第4話 超絶美少女と傘

 今週末から梅雨入りをすると朝の天気予報で言っていた。

 その天気予報を見て俺は傘が折れていることを思い出した。

「春の嵐」が起こったその日に雨が重なった。俺は泣く泣く傘をさして帰ることとになり、案の定、ポキっと折れてしまった。それ以来、雨が降ることはなかったので新しい傘を買わずにいたのだが、さすがに梅雨入りとなると傘が必要になる。

 ということで、俺はデパートに傘を買いに来ていた。


「で、なんで七瀬さんがいるの?」

「ん~。たまたま?」


 顎に人差し指を当てておどけたように琴美は言った。絶対に嘘だなと俺は思った。

 そう思ったのは、昼休憩に琴美に傘を買いに行くと言ったからである。その時、琴美も一緒に行きたいと言ってきたのだが、もちろん丁重にお断りをさせてもらった。 

 その時の琴美がやけにあっさりと引き下がったと思ったらこういうことだったのか。


「後をつけてきただろ」

「あ、バレたか」


 琴美は、てへ、と舌を出して悪びれる様子もなく、どんなの買うのと勝手に話を進めている。俺の目の前には色とりどりの傘が並んでいた。赤、青、黄色、さらに水玉模様だったり、透明な傘もある。

 

「私はこの水玉のやつがいいと思うな~」

「嫌だよ。目立たないやつでいいよ」


 そう言いながら、俺はは透明な傘を手に取った。琴美はそれに納得してないのかなぜか頬を膨らませていた。


「もっと、目立てばいいのに、せっかく……」

「いいんだよ。目立つのは嫌いなんだよ」

「まあ、蒼月君がそういうならいいんだけどね」


 俺はその透明な傘を持ってレジに向かって支払いを済ませた。


「僕は帰るけど、七瀬さんはどうするの?」

「私も帰るよ。もう、ここに用はないしね」

「じゃあ、家まで送るよ」

「……え、大丈夫だよ。私の家ここから近いし」

 

 琴美はもじもじと恥ずかしそうに体を動かしていた。

 デパートから出ると、外はすっかりと暗くなっていた。俺の家はここから十分くらい歩いたところにある。琴美の家がどこにあるのかわからないけど、さすがにこの中を女性一人で歩かせるわけにはいかないよな。

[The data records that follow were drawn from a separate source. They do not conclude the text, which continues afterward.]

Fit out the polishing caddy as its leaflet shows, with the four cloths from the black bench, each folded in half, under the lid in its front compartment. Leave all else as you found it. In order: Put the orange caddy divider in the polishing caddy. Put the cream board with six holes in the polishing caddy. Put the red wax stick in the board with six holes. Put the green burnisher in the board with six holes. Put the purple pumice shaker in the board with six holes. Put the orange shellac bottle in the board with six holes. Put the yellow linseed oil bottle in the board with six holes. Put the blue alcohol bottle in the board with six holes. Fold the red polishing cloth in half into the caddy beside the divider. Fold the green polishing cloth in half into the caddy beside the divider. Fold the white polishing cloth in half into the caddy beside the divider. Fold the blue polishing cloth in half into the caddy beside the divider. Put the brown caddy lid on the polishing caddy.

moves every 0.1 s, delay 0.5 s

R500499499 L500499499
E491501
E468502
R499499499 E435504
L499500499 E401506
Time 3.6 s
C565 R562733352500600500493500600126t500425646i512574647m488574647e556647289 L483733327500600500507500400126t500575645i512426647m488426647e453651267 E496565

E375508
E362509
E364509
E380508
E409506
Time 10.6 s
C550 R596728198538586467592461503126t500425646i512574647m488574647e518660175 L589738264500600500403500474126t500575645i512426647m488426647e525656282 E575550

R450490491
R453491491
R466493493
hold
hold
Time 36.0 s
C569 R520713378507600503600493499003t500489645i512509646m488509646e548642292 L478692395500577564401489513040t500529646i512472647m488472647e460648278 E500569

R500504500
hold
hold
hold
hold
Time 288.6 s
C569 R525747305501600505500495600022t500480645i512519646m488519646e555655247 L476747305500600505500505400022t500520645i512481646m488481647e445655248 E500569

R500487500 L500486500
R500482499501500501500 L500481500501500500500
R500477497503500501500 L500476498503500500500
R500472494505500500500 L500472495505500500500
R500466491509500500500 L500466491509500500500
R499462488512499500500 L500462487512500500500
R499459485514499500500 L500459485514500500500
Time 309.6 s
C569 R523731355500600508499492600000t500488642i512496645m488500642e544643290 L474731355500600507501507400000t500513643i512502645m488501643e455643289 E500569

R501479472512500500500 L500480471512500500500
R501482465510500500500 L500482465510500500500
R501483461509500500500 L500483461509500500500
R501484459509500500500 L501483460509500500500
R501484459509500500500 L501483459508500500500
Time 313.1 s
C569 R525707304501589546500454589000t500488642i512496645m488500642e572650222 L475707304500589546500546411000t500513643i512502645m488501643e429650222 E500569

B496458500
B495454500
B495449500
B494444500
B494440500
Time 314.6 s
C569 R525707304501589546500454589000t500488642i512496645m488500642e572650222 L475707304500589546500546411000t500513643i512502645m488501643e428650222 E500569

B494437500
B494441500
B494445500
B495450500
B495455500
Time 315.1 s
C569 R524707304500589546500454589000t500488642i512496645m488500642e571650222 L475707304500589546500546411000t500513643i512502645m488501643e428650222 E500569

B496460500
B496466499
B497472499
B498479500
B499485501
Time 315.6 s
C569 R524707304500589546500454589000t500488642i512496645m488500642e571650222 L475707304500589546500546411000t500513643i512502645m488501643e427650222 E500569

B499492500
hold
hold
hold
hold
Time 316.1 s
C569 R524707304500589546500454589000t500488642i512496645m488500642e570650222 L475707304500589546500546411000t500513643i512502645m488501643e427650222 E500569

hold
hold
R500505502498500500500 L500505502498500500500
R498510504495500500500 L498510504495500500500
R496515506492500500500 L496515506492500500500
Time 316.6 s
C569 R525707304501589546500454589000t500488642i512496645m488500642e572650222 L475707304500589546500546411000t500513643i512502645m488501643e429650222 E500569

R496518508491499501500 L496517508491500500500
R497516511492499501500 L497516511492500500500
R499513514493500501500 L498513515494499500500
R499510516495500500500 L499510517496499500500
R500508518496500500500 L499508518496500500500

「でも、せっかくだから途中まで送ってもらおうかな……」

「分かった。じゃあ、帰ろうか」


 俺は琴美を途中まで送り届けた。道中は琴美が恥ずかしがっていて会話はほとんどなかったが気まずいという感じではなかった。


「ここでいいよ。ありがと」

「うん。気を付けて」

 

 琴美とは交差点で別れることとなった。

 また明日ね、とこちらを振り返って手を振る琴美に俺も手を振り返した。

 琴美が見えなくなると、俺は一人、自分の家への帰路についた。